Your talk was really comprehensively explaining all the nxp, comprehensively explaining all the nxp solution to bring gen I at the edge. Congratulations, I mean, nxp is doing a lot of fantastic work. We're running out of time. Maybe a very, very quick question from you know, generative AI and language models are subject of deep quantization. There are also approaches 1-bit, llm and the like. Do you think your solutions are ready for such extreme quantized models?

Speaker 2:

yeah, well, um, definitely I don't think we are ready for one bit quantization at this moment for this kind of uh applications, but we are utilizing for llm's, four bits quantization and we know, uh from our tests that these use cases that we have shown are ready for creating very robust applications. So yeah, I mean all this is very new. There are a lot of new methods out there to be able to optimize these big models.

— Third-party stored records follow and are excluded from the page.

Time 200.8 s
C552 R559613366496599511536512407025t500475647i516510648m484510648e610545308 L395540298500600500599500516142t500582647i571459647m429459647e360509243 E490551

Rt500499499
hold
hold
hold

I know in the future we are going to keep improving this.

Speaker 2:

This is something that is moving forward very quickly, but for now we are very happy to see that with 4-bits quantization we can shrink these big models and fit them into these discrete NPUs and allow everyone to start building applications that are very private and still leverage all these Gen AI technologies. So for vision encoders like Clip, we utilize 8-bits. We've seen that that gives the best accuracy with this type of models, but LLMs definitely. We are sticking with 4-bits for now.